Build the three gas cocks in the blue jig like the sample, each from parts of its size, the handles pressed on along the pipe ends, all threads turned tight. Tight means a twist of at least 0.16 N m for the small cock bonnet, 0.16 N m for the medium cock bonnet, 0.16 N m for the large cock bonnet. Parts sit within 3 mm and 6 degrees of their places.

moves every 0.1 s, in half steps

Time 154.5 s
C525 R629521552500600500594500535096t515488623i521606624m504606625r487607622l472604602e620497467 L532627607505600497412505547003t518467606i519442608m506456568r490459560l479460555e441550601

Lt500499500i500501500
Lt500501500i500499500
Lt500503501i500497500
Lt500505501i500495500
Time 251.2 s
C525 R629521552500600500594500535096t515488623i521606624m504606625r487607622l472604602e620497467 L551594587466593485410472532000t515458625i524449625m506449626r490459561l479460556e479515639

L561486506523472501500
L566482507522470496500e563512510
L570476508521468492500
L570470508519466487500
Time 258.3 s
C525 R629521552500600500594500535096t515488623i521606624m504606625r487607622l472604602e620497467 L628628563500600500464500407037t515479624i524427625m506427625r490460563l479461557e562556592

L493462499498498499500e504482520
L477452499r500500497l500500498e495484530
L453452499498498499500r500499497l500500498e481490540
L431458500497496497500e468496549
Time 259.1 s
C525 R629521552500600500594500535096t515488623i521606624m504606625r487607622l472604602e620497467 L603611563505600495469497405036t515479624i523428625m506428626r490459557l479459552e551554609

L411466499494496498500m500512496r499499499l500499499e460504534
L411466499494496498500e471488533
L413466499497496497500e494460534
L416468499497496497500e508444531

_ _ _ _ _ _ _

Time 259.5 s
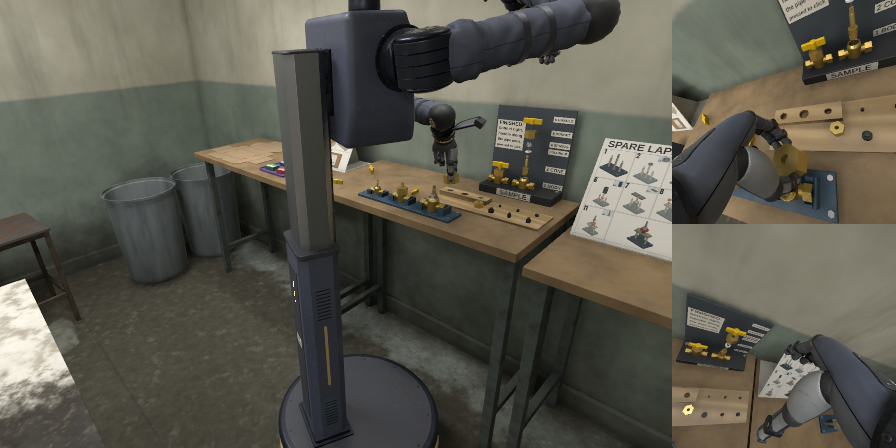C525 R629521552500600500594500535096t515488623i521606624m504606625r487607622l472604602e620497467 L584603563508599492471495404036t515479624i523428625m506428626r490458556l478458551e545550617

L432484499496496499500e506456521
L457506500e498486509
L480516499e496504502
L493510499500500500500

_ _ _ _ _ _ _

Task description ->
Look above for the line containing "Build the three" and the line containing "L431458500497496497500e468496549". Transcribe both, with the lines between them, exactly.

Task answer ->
Build the three gas cocks in the blue jig like the sample, each from parts of its size, the handles pressed on along the pipe ends, all threads turned tight. Tight means a twist of at least 0.16 N m for the small cock bonnet, 0.16 N m for the medium cock bonnet, 0.16 N m for the large cock bonnet. Parts sit within 3 mm and 6 degrees of their places.

moves every 0.1 s, in half steps

Time 154.5 s
C525 R629521552500600500594500535096t515488623i521606624m504606625r487607622l472604602e620497467 L532627607505600497412505547003t518467606i519442608m506456568r490459560l479460555e441550601

Lt500499500i500501500
Lt500501500i500499500
Lt500503501i500497500
Lt500505501i500495500
Time 251.2 s
C525 R629521552500600500594500535096t515488623i521606624m504606625r487607622l472604602e620497467 L551594587466593485410472532000t515458625i524449625m506449626r490459561l479460556e479515639

L561486506523472501500
L566482507522470496500e563512510
L570476508521468492500
L570470508519466487500
Time 258.3 s
C525 R629521552500600500594500535096t515488623i521606624m504606625r487607622l472604602e620497467 L628628563500600500464500407037t515479624i524427625m506427625r490460563l479461557e562556592

L493462499498498499500e504482520
L477452499r500500497l500500498e495484530
L453452499498498499500r500499497l500500498e481490540
L431458500497496497500e468496549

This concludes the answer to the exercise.